Community of interest means that all coparceners have a shared ownership interest in the property. Sharma says that unity of possession means that every coparcener is deemed to be in joint possession of the entire property, even if one member is managing or occupying it.

Example 1:
A grandfather, father, son and daughter jointly own ancestral agricultural land. No one can claim a specific acre as exclusively theirs until partition. All have a collective interest in the whole property. This is a classic coparcenary.

Example 2:
If a father buys a property entirely from his own earnings and holds it exclusively, the son and daughter do not automatically acquire any birthright in that property. There is no community of interest or unity of possession. Therefore, a self-acquired property is not a coparcenary property.
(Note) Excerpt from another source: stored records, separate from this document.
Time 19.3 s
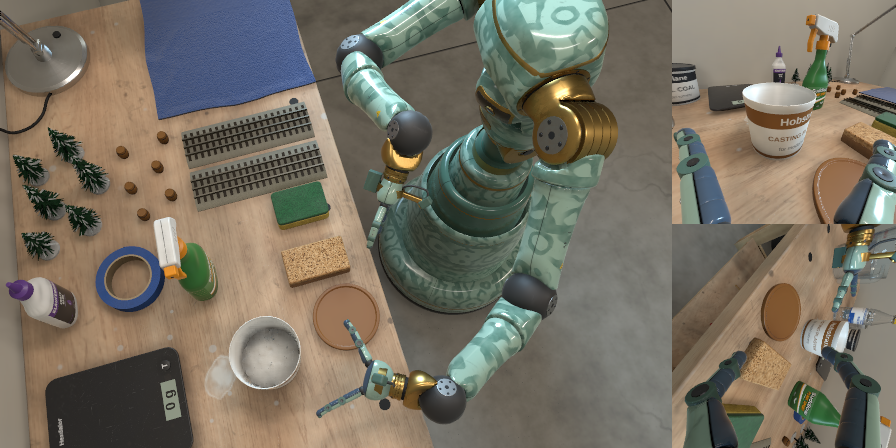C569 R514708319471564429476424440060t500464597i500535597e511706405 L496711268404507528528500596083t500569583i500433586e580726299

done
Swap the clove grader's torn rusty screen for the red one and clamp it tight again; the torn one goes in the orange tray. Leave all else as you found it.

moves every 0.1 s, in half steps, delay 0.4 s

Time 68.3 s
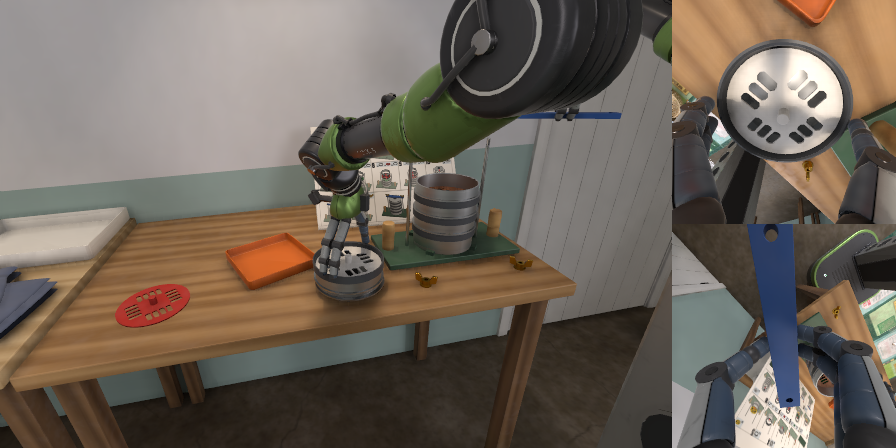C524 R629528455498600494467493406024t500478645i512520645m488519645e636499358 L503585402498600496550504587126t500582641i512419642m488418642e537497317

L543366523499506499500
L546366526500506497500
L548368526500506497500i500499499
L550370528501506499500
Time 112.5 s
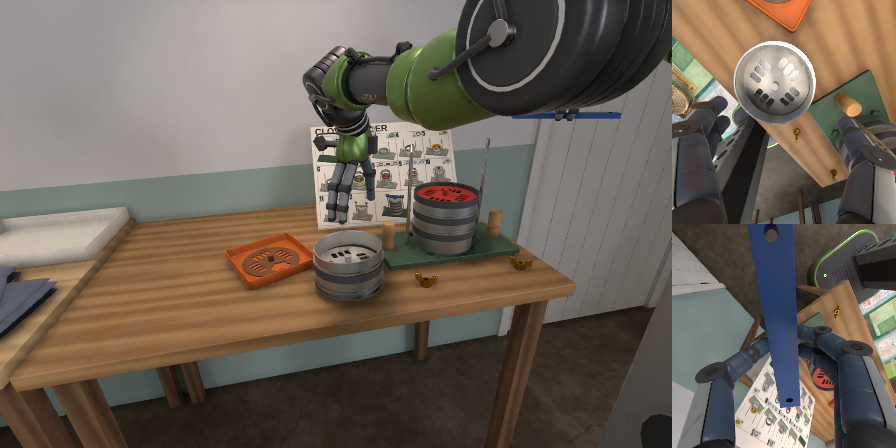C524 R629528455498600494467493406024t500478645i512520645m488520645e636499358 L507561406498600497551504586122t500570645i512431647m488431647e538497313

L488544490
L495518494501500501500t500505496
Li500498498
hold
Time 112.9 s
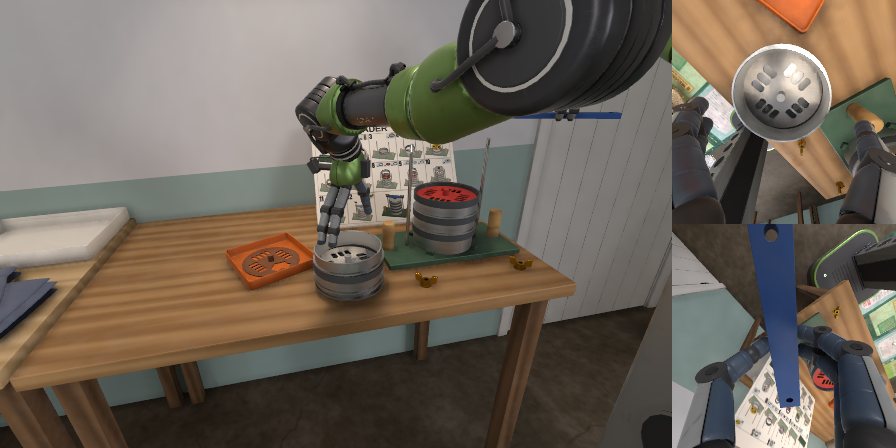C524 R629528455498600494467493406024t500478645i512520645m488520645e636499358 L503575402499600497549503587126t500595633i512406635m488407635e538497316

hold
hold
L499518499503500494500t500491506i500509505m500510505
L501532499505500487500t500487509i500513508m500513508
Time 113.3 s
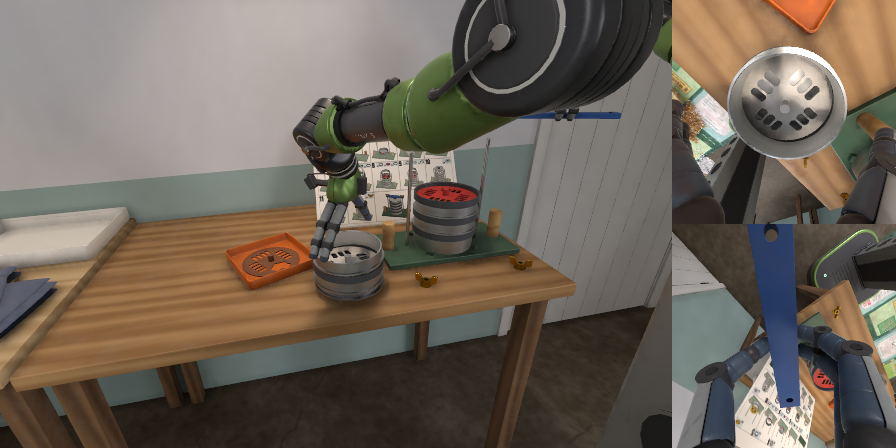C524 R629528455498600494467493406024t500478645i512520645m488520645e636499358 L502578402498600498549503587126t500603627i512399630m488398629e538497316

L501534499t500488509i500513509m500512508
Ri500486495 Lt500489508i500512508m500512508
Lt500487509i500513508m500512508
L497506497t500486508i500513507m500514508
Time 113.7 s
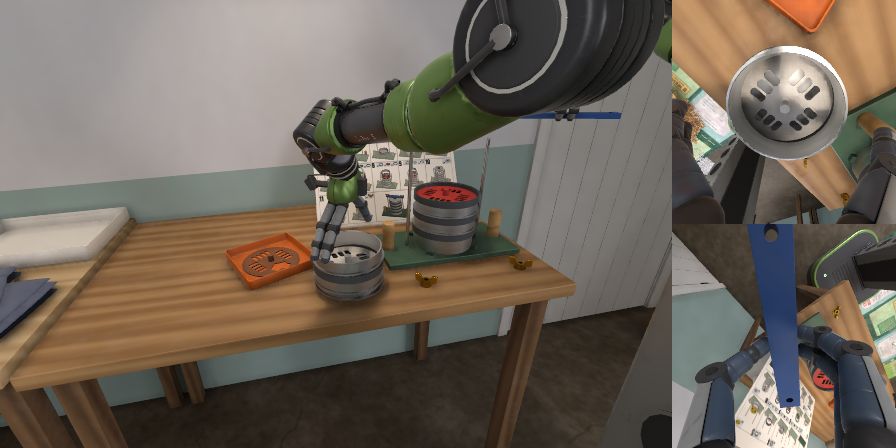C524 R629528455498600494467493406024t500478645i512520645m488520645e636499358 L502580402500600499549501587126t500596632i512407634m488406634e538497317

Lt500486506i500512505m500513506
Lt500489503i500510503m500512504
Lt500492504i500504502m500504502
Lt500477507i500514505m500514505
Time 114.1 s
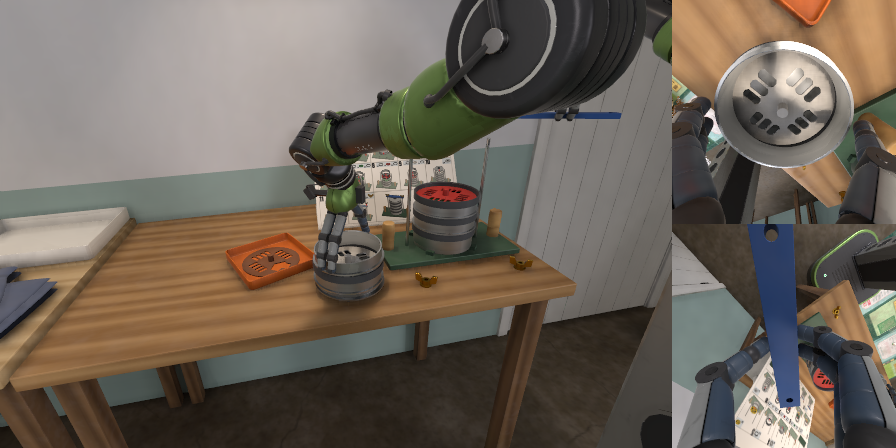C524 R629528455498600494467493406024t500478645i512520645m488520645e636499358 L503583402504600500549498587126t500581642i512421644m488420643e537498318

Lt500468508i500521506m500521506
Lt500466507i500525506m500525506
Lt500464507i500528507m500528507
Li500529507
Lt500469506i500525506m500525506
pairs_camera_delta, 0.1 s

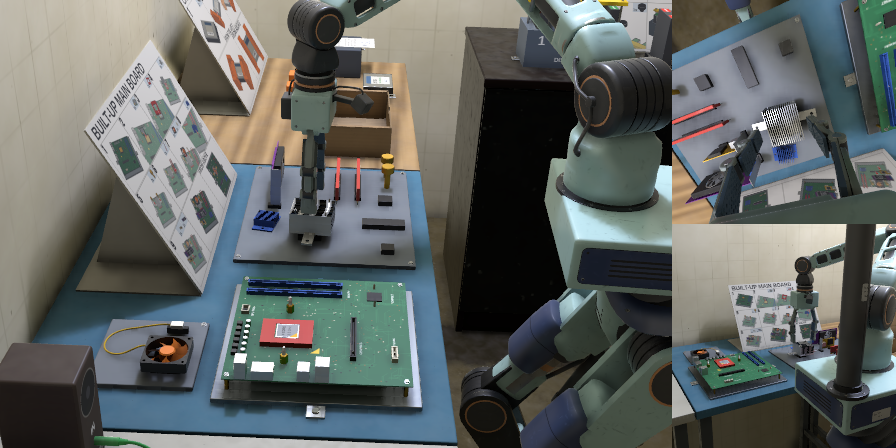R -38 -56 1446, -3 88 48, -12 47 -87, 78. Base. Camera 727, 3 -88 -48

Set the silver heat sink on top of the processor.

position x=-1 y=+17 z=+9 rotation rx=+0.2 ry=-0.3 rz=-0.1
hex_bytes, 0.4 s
Sharma says: “The concept of coparcenary is not based merely on blood relationships. It is based on the legal character of the property. A family may be related by blood, but unless the property itself possesses a coparcenary character, rights by birth do not arise.”

Under Mitakshara Hindu law, a person has full power over his self-acquired property

Sharma says that the principle is that a person enjoys complete ownership rights over his selfacquired property. He is free to sell, gift, transfer, or bequeath it through a will to anyone he chooses. The recipient does not automatically hold that property as ancestral property merely because it came from a parent.

Moreover, the Supreme Court in its many judgments over the years has consistently held that the nature of the property depends on its source and the intention of the person transferring it.
Sharma says: “If a father gifts his self-acquired property to a son for the son’s exclusive benefit, the property generally remains on the son’s separate property. The son’s children do not automatically acquire rights in it by birth.”

Example:
A father buys a house from his own earnings and later gifts it to his son. The son becomes the owner. The grandson cannot automatically claim a birthright in that house simply because it passed from grandfather to father.

The Andhra Pradesh High Court’s recent judgment about which we referenced in the beginning also reiterates that self-acquired property carries with it the owner’s freedom of disposition.
Sharma says: “The legal character of the property does not change merely because it moves from one generation to the next.”